Following the signing of the START 2 (Strategic Arms Reduction Treaty), up to 200 t of weapon grade plutonium (W-Pu) and up to 2000 t of highly enriched uranium (HEU) will result from the dismantling of weapons by the year 2003. Unlike HEU, however, W-Pu requires special processing before it can be incorporated into fuel for reactors.

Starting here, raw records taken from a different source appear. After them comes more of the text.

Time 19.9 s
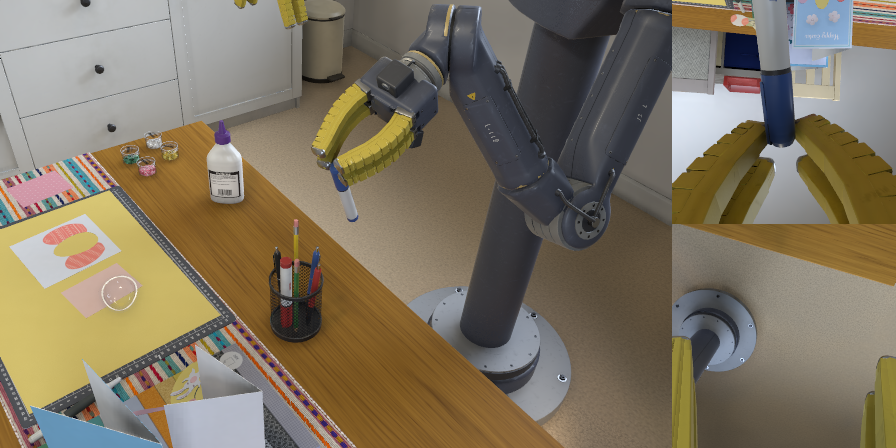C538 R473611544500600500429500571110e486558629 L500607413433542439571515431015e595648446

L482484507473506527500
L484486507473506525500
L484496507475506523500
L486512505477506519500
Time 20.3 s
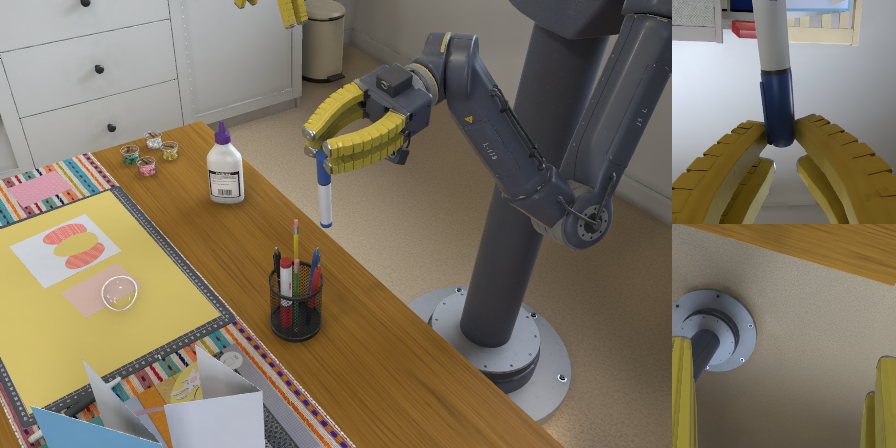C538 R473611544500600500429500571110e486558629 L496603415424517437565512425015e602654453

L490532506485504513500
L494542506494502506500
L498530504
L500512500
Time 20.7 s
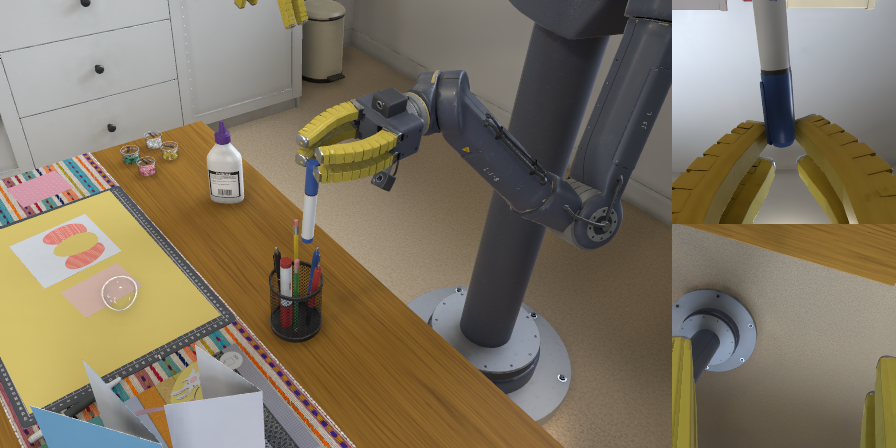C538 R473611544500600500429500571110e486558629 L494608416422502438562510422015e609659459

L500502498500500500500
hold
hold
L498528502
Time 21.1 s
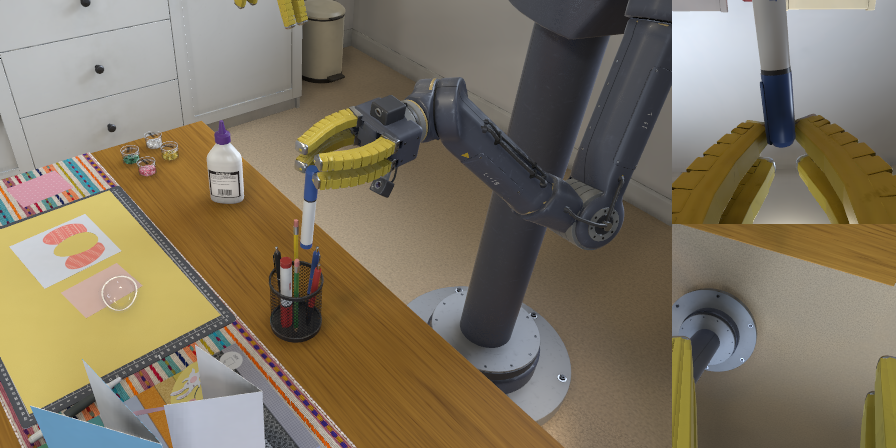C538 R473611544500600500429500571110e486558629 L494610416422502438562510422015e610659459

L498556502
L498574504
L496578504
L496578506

As a medium term alternative to burning, one could mix the W-Pu with highly radioactive waste, thereby making this material as inaccessible as the plutonium that exists in spent fuel (the so-called Spent Fuel Standard).

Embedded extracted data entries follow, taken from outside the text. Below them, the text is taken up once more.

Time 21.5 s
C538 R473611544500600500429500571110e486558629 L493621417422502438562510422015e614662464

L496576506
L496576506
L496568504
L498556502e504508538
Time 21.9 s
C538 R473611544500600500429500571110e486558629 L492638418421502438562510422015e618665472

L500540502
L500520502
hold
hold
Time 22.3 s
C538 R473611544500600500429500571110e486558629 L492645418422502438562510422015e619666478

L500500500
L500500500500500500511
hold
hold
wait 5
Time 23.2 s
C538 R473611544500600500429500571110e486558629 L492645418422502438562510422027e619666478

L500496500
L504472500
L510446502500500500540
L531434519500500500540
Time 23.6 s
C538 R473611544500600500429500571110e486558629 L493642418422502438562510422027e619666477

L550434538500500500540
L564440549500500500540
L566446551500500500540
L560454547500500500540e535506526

In the long term, however, steps must be taken to address the proliferation risks associated with this W-Pu and the much larger and increasing amounts of civilian Pu from reactor operation. The options available range from burial in deep boreholes or storage in geological repositories, to reprocessing and fissioning the Pu in a reactor. Main emphasis is on this latter option in which the burning of Pu in various matrices such as uranium, thorium and inert matrices is discussed. .

Additional information

Authors: MATZKE H, JRC Karlsruhe (DE);MAGILL J, JRC Karlsruhe (DE);VAN GEEL J, JRC Karlsruhe (DE)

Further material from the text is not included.